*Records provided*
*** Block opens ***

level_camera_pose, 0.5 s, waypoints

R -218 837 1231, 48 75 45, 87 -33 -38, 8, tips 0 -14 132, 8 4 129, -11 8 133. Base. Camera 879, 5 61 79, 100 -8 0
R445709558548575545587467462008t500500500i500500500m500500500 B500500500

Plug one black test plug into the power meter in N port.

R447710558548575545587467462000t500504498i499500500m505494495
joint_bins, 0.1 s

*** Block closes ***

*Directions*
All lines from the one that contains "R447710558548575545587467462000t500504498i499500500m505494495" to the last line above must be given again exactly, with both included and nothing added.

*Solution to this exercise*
R447710558548575545587467462000t500504498i499500500m505494495
joint_bins, 0.1 s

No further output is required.